Kurs EUR/USD rośnie 3. kolejny dzień, odreagowując spadki z piątku i poniedziałku, wywołane m.in. bardzo dobrymi piątkowymi danymi z rynku pracy w USA. I jakkolwiek ten zwrot w górę na eurodolarze miał miejsce z poziomu linii hossy łączącej dołki z września 2022 roku i października 2023 roku, to póki co jest jeszcze zbyt słaby, żeby uznać go za trwały. Na tę chwilę to tylko zwykła wzrostowa korekta, po zakończeniu której powinien zostać przeprowadzony kolejny atak na wspomnianą linię hossy. Jeżeli on się powiedzie to eurodolar szybko spadnie w okolicę 1,06.
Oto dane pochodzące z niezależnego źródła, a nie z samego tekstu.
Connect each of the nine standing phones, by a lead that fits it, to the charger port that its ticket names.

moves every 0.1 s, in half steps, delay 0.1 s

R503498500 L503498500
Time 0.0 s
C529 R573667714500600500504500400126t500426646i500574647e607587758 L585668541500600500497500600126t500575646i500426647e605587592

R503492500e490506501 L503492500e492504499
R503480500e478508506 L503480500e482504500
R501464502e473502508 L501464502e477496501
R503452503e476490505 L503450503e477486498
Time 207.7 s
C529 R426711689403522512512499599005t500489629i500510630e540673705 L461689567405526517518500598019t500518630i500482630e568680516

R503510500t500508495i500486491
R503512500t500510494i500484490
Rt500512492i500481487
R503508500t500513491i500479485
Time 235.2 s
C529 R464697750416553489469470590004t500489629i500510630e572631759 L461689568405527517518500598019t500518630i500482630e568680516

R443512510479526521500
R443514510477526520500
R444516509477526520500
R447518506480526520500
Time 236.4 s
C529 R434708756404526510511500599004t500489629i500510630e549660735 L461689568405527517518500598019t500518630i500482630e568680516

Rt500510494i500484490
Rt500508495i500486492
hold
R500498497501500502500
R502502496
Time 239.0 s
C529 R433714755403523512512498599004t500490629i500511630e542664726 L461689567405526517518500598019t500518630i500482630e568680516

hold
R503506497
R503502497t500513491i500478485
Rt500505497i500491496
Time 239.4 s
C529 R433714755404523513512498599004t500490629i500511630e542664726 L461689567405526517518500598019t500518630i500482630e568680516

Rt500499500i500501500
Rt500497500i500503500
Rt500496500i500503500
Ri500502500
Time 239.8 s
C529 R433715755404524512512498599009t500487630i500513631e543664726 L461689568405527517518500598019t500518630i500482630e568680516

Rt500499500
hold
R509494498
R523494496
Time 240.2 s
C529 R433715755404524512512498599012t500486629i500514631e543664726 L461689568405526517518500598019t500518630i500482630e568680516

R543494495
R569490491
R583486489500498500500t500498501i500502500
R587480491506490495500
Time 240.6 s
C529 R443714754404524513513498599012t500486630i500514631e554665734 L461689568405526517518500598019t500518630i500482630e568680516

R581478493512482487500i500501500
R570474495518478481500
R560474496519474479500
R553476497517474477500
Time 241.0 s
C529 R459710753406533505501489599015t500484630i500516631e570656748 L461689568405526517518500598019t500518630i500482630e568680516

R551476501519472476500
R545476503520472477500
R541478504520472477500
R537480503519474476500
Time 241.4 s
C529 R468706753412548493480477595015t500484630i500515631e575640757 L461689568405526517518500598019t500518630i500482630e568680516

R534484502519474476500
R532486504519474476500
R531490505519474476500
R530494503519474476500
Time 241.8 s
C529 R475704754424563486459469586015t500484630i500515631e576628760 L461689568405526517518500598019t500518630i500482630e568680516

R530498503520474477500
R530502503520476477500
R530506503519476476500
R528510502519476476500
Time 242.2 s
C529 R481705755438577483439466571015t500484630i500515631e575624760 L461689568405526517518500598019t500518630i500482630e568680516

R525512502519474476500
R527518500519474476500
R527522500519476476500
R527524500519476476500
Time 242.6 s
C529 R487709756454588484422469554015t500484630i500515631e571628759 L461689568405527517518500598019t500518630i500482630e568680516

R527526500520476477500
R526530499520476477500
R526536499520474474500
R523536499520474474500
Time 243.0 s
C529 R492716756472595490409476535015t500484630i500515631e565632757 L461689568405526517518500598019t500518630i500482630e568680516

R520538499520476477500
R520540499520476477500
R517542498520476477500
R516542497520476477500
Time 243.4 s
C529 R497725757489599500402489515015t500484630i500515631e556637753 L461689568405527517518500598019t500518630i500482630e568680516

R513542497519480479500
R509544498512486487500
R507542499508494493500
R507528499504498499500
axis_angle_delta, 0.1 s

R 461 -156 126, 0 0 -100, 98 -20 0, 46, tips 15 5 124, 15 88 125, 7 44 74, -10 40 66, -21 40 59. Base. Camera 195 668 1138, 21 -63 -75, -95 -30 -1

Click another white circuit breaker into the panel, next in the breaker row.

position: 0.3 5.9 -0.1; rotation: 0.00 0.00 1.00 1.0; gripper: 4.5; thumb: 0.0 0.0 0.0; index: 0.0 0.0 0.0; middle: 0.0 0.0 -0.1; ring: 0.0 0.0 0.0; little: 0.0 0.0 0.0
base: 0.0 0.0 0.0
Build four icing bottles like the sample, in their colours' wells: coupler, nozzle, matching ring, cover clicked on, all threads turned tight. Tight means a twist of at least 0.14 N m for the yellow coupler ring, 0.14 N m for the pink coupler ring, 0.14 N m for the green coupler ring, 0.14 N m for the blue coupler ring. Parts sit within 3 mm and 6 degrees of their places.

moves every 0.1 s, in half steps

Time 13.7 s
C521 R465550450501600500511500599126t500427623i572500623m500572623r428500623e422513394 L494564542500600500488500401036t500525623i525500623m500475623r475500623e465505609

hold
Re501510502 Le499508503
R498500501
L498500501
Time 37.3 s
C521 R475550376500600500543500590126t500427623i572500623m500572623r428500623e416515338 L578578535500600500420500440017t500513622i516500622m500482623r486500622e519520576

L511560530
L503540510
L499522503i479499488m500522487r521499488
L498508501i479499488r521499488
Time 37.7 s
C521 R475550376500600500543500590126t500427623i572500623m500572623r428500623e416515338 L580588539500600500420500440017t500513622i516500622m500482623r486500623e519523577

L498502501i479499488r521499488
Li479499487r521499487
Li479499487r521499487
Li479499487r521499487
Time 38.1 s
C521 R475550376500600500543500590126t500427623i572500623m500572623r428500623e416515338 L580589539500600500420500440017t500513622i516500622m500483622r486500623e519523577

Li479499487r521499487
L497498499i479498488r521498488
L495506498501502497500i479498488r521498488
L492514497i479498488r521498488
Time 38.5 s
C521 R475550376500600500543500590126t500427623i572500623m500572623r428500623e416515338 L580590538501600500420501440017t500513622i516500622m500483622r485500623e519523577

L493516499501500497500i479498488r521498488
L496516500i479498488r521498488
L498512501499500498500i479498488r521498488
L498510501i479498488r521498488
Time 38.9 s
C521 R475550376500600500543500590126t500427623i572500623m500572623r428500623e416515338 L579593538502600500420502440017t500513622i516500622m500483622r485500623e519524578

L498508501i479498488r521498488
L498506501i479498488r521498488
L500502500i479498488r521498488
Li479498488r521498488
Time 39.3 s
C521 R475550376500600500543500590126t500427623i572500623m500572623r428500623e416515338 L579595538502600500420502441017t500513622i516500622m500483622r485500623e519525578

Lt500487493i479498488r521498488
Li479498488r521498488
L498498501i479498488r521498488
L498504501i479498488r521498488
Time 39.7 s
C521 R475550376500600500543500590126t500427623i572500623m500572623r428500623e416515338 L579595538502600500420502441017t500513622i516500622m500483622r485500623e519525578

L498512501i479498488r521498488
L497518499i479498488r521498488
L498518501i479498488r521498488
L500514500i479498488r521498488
Układ sił na wykresie dziennym EUR/USD uległby zmianie dopiero z chwila powrotu kursu powyżej 1,0830, gdzie podwójny opór tworzy połowa długiej spadkowej świecy z piątku i 200-sesyjna średnia. Wtedy ryzyko przebicia w najbliższym czasie opisanej linii hossy znacząco by spadło. Jednocześnie sam powrót powyżej 1,0830 nie będzie jeszcze zapowiedzią powrotu EUR/USD do wzrostów. Tak stałoby się dopiero w momencie wybicia górą z ponad miesięcznego kanału spadkowego, którego górne ograniczenie znajduje się teraz na poziomie 1,0855, potwierdzone następnie przez przebicie 50-dniowej średniej (1,0890).